- Conference: Independent
- Head coach: Ernest Brown (1st season);

= 1896 Pittsburgh College football team =

American college football season

The 1896 Pittsburgh College football team was an American football team that represented Pittsburgh Catholic College of the Holy Ghost—now known as Duquesne University—during the 1896 college football season. Ernest Brown served in his first and only season as the team's head coach. Duquesne University claims a season record of 12–1 based on the first 13 of 15 games played by its reserve (second) team – but does not acknowledge the first team or its record of 2–4–1 or 1–5–1.

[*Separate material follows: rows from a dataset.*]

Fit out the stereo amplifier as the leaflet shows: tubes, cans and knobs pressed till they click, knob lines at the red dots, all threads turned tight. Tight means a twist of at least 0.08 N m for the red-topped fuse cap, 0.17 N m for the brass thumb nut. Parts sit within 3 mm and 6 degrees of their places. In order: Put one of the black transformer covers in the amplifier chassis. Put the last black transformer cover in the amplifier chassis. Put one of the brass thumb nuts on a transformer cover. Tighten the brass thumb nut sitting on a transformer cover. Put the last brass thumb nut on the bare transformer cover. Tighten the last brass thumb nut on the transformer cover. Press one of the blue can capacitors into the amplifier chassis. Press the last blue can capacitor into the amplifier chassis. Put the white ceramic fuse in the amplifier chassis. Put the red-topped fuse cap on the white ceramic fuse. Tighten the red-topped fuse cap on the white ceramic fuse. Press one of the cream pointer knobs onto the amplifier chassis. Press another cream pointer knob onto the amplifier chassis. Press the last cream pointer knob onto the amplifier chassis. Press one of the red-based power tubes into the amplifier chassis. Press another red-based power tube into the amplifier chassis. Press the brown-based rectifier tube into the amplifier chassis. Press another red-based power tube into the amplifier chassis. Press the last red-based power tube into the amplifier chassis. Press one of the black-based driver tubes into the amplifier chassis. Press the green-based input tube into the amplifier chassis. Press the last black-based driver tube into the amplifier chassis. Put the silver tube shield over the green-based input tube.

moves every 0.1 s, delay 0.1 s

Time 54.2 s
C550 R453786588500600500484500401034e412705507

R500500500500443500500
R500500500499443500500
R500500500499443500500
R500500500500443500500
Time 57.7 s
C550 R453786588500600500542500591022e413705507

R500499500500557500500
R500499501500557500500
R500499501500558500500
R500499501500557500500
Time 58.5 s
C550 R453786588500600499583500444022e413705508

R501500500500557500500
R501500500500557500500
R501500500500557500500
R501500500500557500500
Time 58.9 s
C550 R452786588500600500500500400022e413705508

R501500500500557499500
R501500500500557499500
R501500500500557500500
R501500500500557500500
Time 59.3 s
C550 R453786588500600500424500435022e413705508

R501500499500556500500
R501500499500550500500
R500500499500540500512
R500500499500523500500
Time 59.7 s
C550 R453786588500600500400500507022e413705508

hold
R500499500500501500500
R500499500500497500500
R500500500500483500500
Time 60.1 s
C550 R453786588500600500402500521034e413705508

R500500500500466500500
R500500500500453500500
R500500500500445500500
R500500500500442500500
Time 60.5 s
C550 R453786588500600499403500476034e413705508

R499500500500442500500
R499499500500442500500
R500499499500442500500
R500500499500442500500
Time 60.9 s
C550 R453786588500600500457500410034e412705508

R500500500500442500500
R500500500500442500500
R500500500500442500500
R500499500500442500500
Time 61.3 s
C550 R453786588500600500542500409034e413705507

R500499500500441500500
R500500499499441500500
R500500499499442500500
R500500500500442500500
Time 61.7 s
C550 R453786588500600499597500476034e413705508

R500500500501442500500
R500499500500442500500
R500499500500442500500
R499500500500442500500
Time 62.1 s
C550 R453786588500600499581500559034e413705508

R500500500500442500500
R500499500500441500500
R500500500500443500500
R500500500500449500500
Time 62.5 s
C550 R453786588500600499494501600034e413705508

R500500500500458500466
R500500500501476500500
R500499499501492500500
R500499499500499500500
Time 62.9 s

In advance of the season, the college rebranded its sports teams from Holy Ghost College to Pittsburg(h) College. This change was prompted by concerns that the religious name was being used disrespectfully or flippantly in sporting contexts.

==Schedule==
===First team===

| Date | Opponent | Site | Result | Source |
|---|---|---|---|---|
| October 3 | Sewickley Athletic Association | Pittsburgh College grounds; Pittsburgh, PA; | W 22–0 |  |
| October 10 | at Duquesne Country and Athletic Club | Exposition Park; Allegheny, PA; | L 0–24 |  |
| October 17 | at Carnegie Athletic Club | Carnegie Athletic Park; Braddock, PA; | T 6–6 |  |
| October 24 | at Emerald Athletic Club | Emerald Park; Pittsburgh, PA; | disputed |  |
| November 6 | at Mahoning Cycle Club | Youngstown, OH | L 0–16 |  |
| November 14 | J. F. Lalus Athletic Club | Pittsburgh College grounds; Pittsburgh, PA; | L 0–6 (forfeit) |  |
| November 26 | at Nonpareil Athletic Club | Junction Park; Beaver Falls, PA; | L 0–16 |  |

===Reserve team===

| Date | Opponent | Site | Result | Source |
|---|---|---|---|---|
| October 3 | Emerald Athletic Club reserves | Pittsburgh College grounds; Pittsburgh, PA; | W 8–0 |  |
| October 7 | Allegheny High School | Pittsburgh College grounds; Pittsburgh, PA; | W 6–0 (forfeit) |  |
| October 10 | J. F. Lalus Athletic Club | Pittsburgh College grounds; Pittsburgh, PA; | L 0–52 |  |
| October 15 | at Park Institute | Recreation Park; Allegheny, PA; | W 10–8 |  |
| October 17 | Emerald Athletic Club reserves | Pittsburgh College grounds; Pittsburgh, PA; | W 20–0 |  |
| October 21 | Etna Our Boys | Pittsburgh College grounds; Pittsburgh, PA; | W 12–0 |  |
| October 24 | Arion Athletic Club | Pittsburgh College grounds; Pittsburgh, PA; | W 4–0 (forfeit) |  |
| October 28 | Keystone Tigers | Pittsburgh College grounds; Pittsburgh, PA; | W 28–0 |  |
| October 31 | Orange Athletic Club (PA) | Pittsburgh College grounds; Pittsburgh, PA; | W 20–0 |  |
| November 7 | Imperial Athletic Club reserves | Pittsburgh College grounds; Pittsburgh, PA; | W 20–6 |  |
| November 12 | Pittsburgh Times | Pittsburgh College grounds; Pittsburgh, PA; | W 69–0 |  |
| November 14 | Keystone Tigers | Pittsburgh College grounds; Pittsburgh, PA; | W 33–0 |  |
| November 18 | Henderson Athletic Club | Pittsburgh College grounds; Pittsburgh, PA; | W 38–0 |  |
| November 24 | Keystone Tigers | Pittsburgh College grounds; Pittsburgh, PA; | W 4–0 (forfeit) |  |
| November 26 | Press Young Folks' League | Pittsburgh College grounds; Pittsburgh, PA; | L 4–6 |  |

===Discrepancies in records===
The Duquesne University football record book gives the 1896 season record as 12–1 on the basis of games that, according to 1896 newspapers, were played by the reserve (second) team. The schedule in the record book is identical to that in the November 1896 issue of the Holy Ghost College Bulletin, which listed results of games played "up to the time of going to press". Neither source includes the first-team results or the last two reserve-team games, which were against the Keystone Tigers (November 24) and Press Young Folks' League (November 26). College Football Data Warehouse lists a similar schedule but omits the forfeit win against Allegheny High School and adds a supposed 10–0 loss against the Allegheny Athletic Association on November 10, for a season record of 11–2. Pittsburgh newspapers of 1896 reported that the Allegheny Athletic Association's opponent on November 10 was the Duquesne Country and Athletic Club, with Allegheny winning 12–0.